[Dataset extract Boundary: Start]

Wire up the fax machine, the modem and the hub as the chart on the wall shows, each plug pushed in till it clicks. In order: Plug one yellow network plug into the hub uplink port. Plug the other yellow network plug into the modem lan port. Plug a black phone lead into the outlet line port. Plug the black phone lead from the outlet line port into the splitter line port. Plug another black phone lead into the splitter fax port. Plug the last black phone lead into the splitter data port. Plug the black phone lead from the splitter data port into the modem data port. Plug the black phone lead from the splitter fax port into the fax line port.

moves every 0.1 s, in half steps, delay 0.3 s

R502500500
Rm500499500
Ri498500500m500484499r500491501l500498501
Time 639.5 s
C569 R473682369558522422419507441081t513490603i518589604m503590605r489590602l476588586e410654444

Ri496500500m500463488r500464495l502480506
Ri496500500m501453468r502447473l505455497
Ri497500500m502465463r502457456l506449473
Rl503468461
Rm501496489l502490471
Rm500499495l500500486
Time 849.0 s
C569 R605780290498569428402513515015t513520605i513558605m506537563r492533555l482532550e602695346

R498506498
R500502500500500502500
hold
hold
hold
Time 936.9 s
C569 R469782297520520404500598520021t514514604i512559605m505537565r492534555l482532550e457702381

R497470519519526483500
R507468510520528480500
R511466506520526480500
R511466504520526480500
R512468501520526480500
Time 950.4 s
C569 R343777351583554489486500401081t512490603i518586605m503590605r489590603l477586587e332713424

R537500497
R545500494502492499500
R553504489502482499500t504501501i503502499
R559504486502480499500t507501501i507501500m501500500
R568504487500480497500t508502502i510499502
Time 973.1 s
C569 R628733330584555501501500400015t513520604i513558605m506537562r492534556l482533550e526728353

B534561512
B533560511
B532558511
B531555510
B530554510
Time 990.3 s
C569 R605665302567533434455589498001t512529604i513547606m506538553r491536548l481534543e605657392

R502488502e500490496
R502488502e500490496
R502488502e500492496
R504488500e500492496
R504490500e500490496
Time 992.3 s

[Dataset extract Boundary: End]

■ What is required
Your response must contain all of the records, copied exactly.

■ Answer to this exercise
Wire up the fax machine, the modem and the hub as the chart on the wall shows, each plug pushed in till it clicks. In order: Plug one yellow network plug into the hub uplink port. Plug the other yellow network plug into the modem lan port. Plug a black phone lead into the outlet line port. Plug the black phone lead from the outlet line port into the splitter line port. Plug another black phone lead into the splitter fax port. Plug the last black phone lead into the splitter data port. Plug the black phone lead from the splitter data port into the modem data port. Plug the black phone lead from the splitter fax port into the fax line port.

moves every 0.1 s, in half steps, delay 0.3 s

R502500500
Rm500499500
Ri498500500m500484499r500491501l500498501
Time 639.5 s
C569 R473682369558522422419507441081t513490603i518589604m503590605r489590602l476588586e410654444

Ri496500500m500463488r500464495l502480506
Ri496500500m501453468r502447473l505455497
Ri497500500m502465463r502457456l506449473
Rl503468461
Rm501496489l502490471
Rm500499495l500500486
Time 849.0 s
C569 R605780290498569428402513515015t513520605i513558605m506537563r492533555l482532550e602695346

R498506498
R500502500500500502500
hold
hold
hold
Time 936.9 s
C569 R469782297520520404500598520021t514514604i512559605m505537565r492534555l482532550e457702381

R497470519519526483500
R507468510520528480500
R511466506520526480500
R511466504520526480500
R512468501520526480500
Time 950.4 s
C569 R343777351583554489486500401081t512490603i518586605m503590605r489590603l477586587e332713424

R537500497
R545500494502492499500
R553504489502482499500t504501501i503502499
R559504486502480499500t507501501i507501500m501500500
R568504487500480497500t508502502i510499502
Time 973.1 s
C569 R628733330584555501501500400015t513520604i513558605m506537562r492534556l482533550e526728353

B534561512
B533560511
B532558511
B531555510
B530554510
Time 990.3 s
C569 R605665302567533434455589498001t512529604i513547606m506538553r491536548l481534543e605657392

R502488502e500490496
R502488502e500490496
R502488502e500492496
R504488500e500492496
R504490500e500490496
Time 992.3 s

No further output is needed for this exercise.